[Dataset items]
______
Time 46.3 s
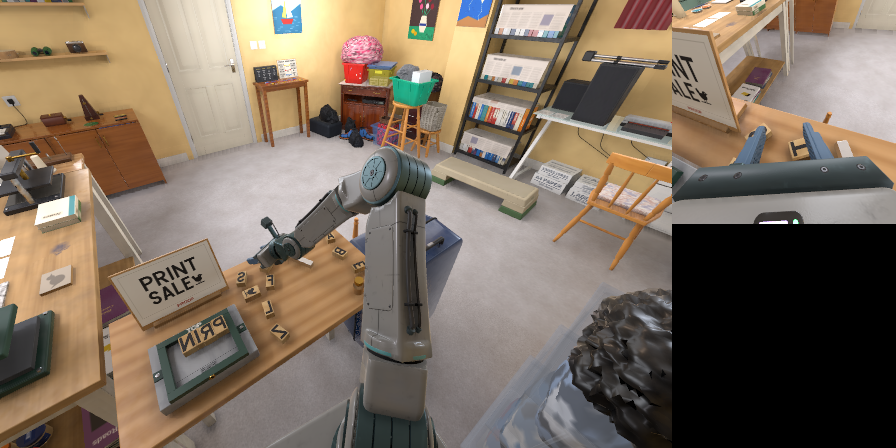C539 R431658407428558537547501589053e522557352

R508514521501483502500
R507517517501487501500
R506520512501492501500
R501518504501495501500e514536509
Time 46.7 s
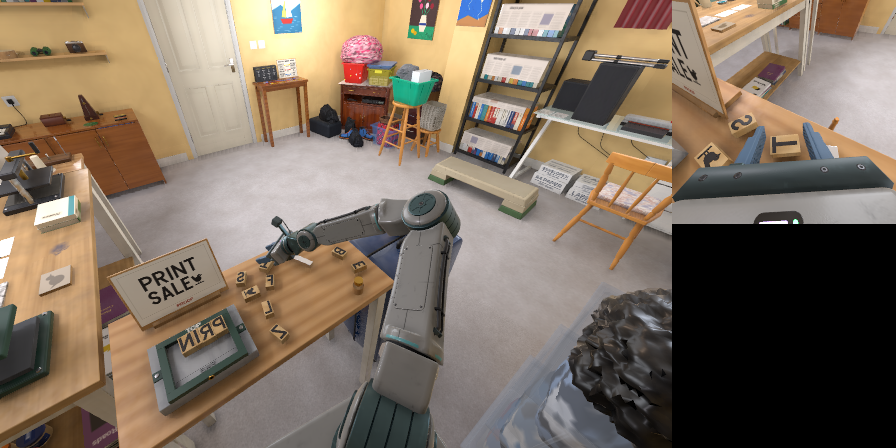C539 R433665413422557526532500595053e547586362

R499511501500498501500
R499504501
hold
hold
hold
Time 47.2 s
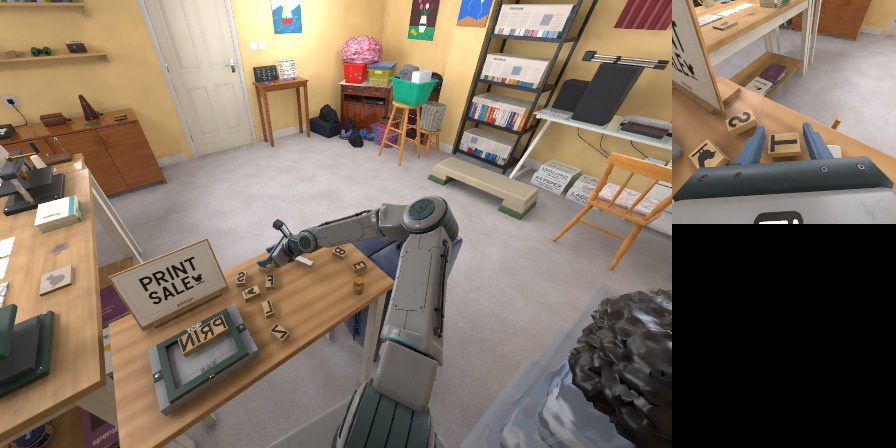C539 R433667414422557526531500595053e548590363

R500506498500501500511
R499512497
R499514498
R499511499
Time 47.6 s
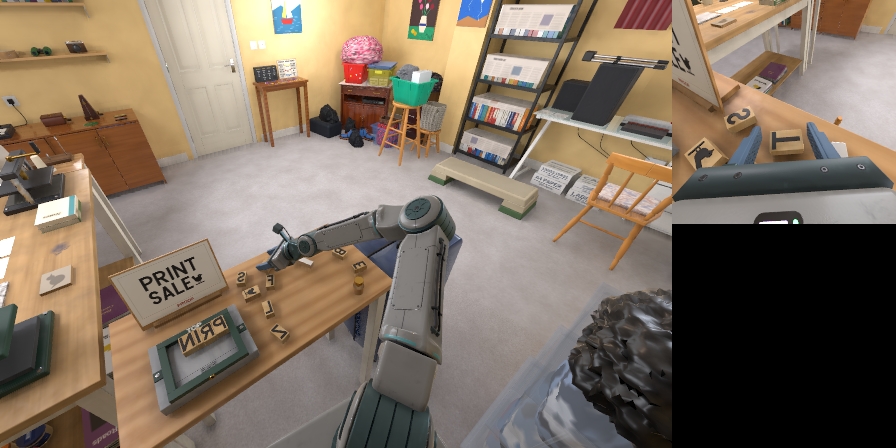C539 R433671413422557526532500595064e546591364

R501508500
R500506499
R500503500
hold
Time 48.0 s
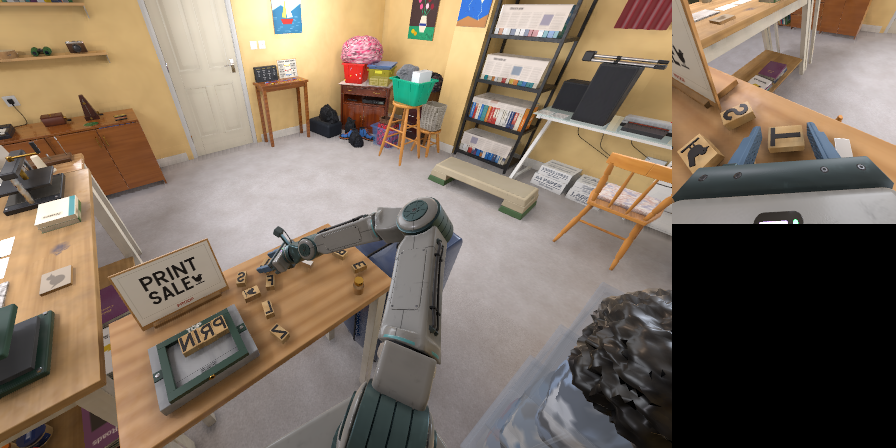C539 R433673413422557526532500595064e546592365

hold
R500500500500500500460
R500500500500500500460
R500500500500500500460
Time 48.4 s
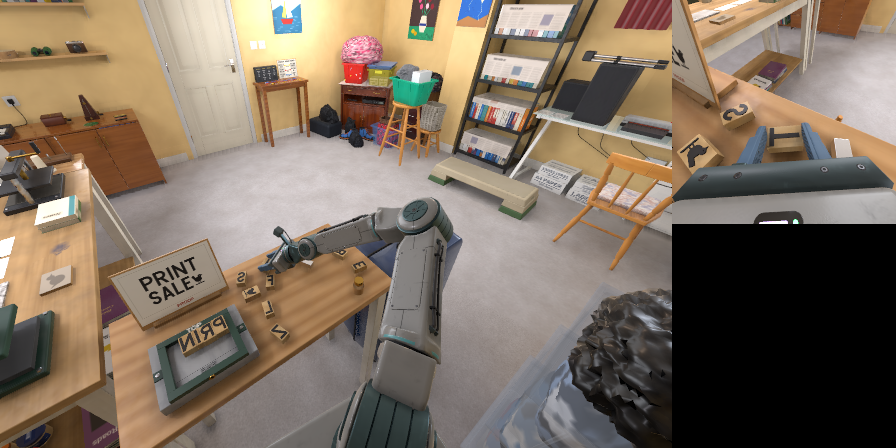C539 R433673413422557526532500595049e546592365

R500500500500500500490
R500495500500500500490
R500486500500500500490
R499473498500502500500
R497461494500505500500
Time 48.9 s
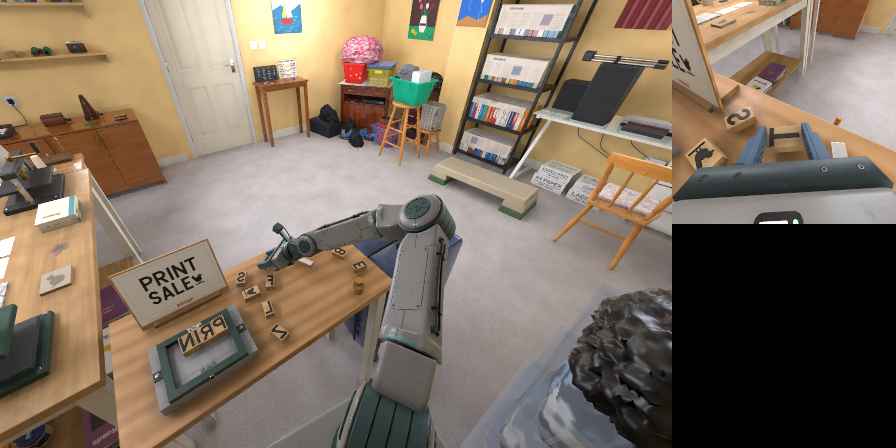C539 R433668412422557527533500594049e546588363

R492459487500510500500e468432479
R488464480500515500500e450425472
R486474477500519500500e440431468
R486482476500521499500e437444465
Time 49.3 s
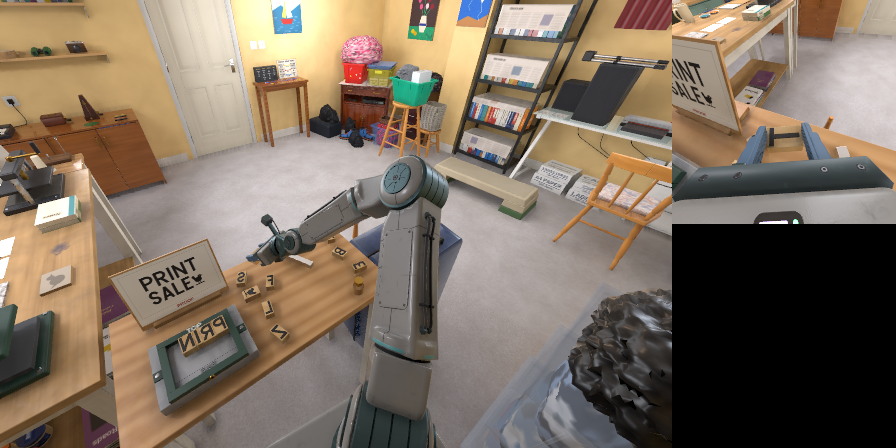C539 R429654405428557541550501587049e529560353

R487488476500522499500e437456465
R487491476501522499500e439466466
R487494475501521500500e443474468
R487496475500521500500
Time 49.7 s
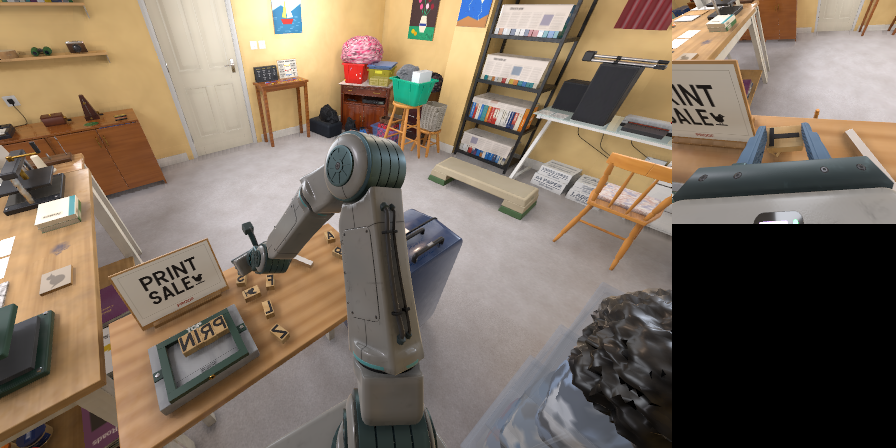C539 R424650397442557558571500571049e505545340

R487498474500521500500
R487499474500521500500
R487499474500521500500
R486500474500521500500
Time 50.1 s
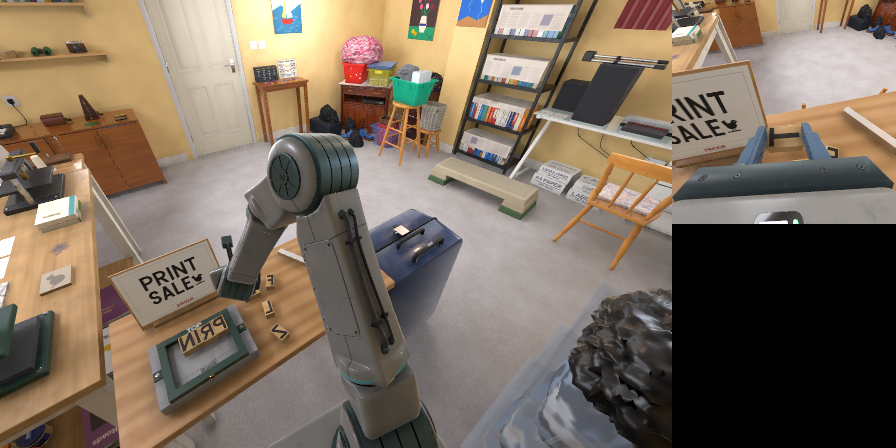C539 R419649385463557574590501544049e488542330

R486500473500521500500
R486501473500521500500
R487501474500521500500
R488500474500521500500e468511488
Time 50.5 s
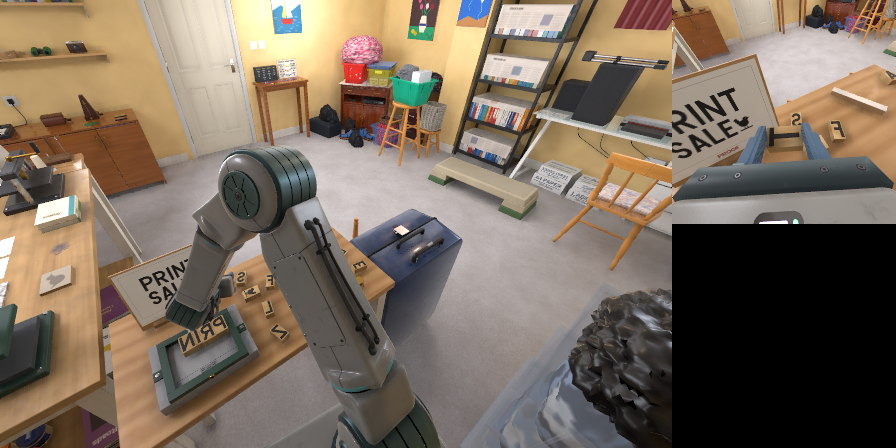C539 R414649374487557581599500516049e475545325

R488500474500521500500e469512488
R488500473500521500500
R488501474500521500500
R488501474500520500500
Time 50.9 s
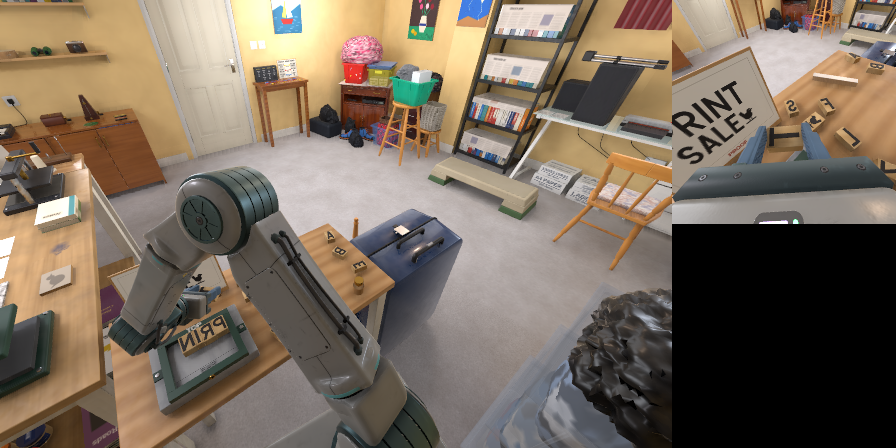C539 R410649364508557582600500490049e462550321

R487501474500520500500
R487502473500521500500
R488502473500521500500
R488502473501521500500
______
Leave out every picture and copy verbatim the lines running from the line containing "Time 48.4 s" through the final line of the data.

Time 48.4 s
C539 R433673413422557526532500595049e546592365

R500500500500500500490
R500495500500500500490
R500486500500500500490
R499473498500502500500
R497461494500505500500
Time 48.9 s
C539 R433668412422557527533500594049e546588363

R492459487500510500500e468432479
R488464480500515500500e450425472
R486474477500519500500e440431468
R486482476500521499500e437444465
Time 49.3 s
C539 R429654405428557541550501587049e529560353

R487488476500522499500e437456465
R487491476501522499500e439466466
R487494475501521500500e443474468
R487496475500521500500
Time 49.7 s
C539 R424650397442557558571500571049e505545340

R487498474500521500500
R487499474500521500500
R487499474500521500500
R486500474500521500500
Time 50.1 s
C539 R419649385463557574590501544049e488542330

R486500473500521500500
R486501473500521500500
R487501474500521500500
R488500474500521500500e468511488
Time 50.5 s
C539 R414649374487557581599500516049e475545325

R488500474500521500500e469512488
R488500473500521500500
R488501474500521500500
R488501474500520500500
Time 50.9 s
C539 R410649364508557582600500490049e462550321

R487501474500520500500
R487502473500521500500
R488502473500521500500
R488502473501521500500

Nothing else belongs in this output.